A labor standoff between Chicago educators and Mayor Lori Lightfoot showed no signs of abating over the weekend, as the mayor swiftly rejected a proposal by the teachers’ union to ramp up coronavirus testing and return to in-person instruction on Jan. 18.
“The best, safest place for kids to be is in school,” Ms. Lightfoot and Pedro Martinez, the Chicago Public Schools chief executive, said in a joint statement on Saturday. “Students need to be back in person as soon as possible. That’s what parents want. That’s what the science supports. We will not relent.”

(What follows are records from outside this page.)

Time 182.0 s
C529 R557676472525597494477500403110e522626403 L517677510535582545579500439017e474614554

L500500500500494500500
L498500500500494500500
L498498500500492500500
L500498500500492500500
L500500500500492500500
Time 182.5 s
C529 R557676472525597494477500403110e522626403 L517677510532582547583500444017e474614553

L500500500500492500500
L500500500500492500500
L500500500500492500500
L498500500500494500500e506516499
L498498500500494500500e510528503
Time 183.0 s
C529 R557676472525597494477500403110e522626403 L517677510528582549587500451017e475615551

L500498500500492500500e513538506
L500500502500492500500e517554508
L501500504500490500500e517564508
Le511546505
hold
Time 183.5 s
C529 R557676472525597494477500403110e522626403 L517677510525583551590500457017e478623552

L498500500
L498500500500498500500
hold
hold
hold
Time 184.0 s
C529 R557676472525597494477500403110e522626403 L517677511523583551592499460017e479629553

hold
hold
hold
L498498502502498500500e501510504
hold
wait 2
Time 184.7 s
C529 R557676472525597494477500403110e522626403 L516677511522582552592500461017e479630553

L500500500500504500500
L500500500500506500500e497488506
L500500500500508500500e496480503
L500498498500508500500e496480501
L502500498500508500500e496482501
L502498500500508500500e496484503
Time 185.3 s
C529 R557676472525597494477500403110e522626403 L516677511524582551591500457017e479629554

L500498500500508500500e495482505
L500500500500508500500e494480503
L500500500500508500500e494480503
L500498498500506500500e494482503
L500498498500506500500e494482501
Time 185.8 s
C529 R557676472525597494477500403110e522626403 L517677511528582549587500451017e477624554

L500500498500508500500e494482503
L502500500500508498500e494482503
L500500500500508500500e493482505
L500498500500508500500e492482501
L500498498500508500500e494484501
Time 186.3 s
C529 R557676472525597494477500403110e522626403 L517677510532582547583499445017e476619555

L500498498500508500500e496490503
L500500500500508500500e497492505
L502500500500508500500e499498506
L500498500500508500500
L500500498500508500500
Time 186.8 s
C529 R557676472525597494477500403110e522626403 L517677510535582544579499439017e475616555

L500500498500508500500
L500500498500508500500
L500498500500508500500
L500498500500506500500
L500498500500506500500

Ms. Lightfoot’s and Mr. Martinez’s sharp retort, which also accused labor leaders of “not listening,” came minutes after the Chicago Teachers Union announced a proposal for a return to classrooms that it framed as a compromise. The union dropped its demand that all students produce negative tests before coming back into class. Instead, it stated that teachers were open to returning to school buildings beginning Monday, although not for in-person instruction.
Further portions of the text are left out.